Par-delà ce qui concerne les pro­prié­tés sémio­tiques, lin­guis­tiques et inter­pré­ta­tives dont pro­cèdent nos pen­sées, l’objectif du second volet de cette étude sera de mettre l’accent sur un biais cog­ni­tif très géné­ral et sys­té­ma­tique de l’esprit humain, qui ne pro­cède pas d’altérations sub­jec­tives ascen­dantes de la rai­son par nos expé­riences vécues, mais d’accommodations inverses affec­tant nos expé­riences empi­riques, par les rai­sons objec­tives qui s’y rap­portent. Le biais de la rai­son pro­cède pour moi d’une relec­ture des­cen­dante, par notre conscience rai­son­née, de nos expé­riences empi­riques. Par­mi les effets de la rai­son sur notre appré­cia­tion des choses et évé­ne­ments dont on parle et aux­quels on pense, ce que j’entends par le biais de la rai­son consiste à la base en quelque sorte à hypo­sta­sier les repré­sen­ta­tions concep­tuelles de notre conscience supé­rieure, à les réi­fier si l’on pré­fère, en vue de les arti­cu­ler aux appré­cia­tions caté­go­rielles qui nous viennent spon­ta­né­ment à l’esprit par nos expé­riences empi­riques. Le biais en ques­tion se mani­feste notam­ment par notre pro­pen­sion à relire men­ta­le­ment nos émo­tions comme des sen­ti­ments asso­ciés concep­tuel­le­ment à des rai­sons objec­ti­vables. Sou­vent inabou­tie en der­nier recours à mon sens, cette opé­ra­tion répond à un besoin irré­pres­sible de nos esprits de ratio­na­li­ser toute chose, y com­pris nos états internes issus des condi­tion­ne­ments incons­cients sur les­quels se fondent nos valeurs, dont les causes véri­tables res­tent géné­ra­le­ment hors de por­tée de notre introspection.

 

2. Sémioses, lan­gage et communication

Par-delà leurs attri­bu­tions bio­lo­giques, neu­ro­phy­sio­lo­giques, psy­cho­lo­giques ou autres, les opé­ra­tions de l’esprit véhi­culent des infor­ma­tions dont les pro­prié­tés sémio­tiques ou sémio­lo­giques consti­tuent l’essence ou le sub­strat, pour­rait-on dire, l’élément fon­da­teur, en quelque sorte.
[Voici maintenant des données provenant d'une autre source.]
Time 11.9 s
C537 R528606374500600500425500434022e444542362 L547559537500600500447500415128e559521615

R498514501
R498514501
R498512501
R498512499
La notion de sémiose se rap­porte aux opé­ra­tions de l’esprit sous l’angle de leur fonc­tion pro­duc­tive de sens, par le moyen de dif­fé­rents signes ou signaux non seule­ment de l’esprit, mais du lan­gage et de la com­mu­ni­ca­tion. La cir­cu­la­tion du sens par sémiose se pro­page ini­tia­le­ment par des signaux élec­tro­chi­miques por­teurs d’informations synap­tiques entre les neu­rones, pour rayon­ner ensuite dans les cir­cuits sen­so­riels et entre les niveaux de l’esprit, jusque dans le lan­gage et la com­mu­ni­ca­tion, sous la forme de sémioses que nous dirons inter­pré­ta­tives (vs sen­so­rielles) à l’arrivée.[6]Voir à ce sujet l’ouvrage du Groupe μ (2015), de Fran­cis Ede­line et Jean-Marie Klin­ken­berg, en par­ti­cu­lier leur dis­tinc­tion entre sémioses « courtes » (sen­so­ri­mo­trices et incons­cientes) et sémioses « longues » (inter­pré­ta­tives et conscientes). La suite de cette étude aura pour objec­tif d’explorer plus avant les opé­ra­tions de l’esprit dont il a été ques­tion pré­cé­dem­ment, sous l’angle désor­mais des enjeux sémio­tiques, lin­guis­tiques et fina­le­ment inter­pré­ta­tifs qui s’y rap­portent. Quelques pré­ci­sions sémio­tiques élé­men­taires ne seront pas inutiles avant de poursuivre.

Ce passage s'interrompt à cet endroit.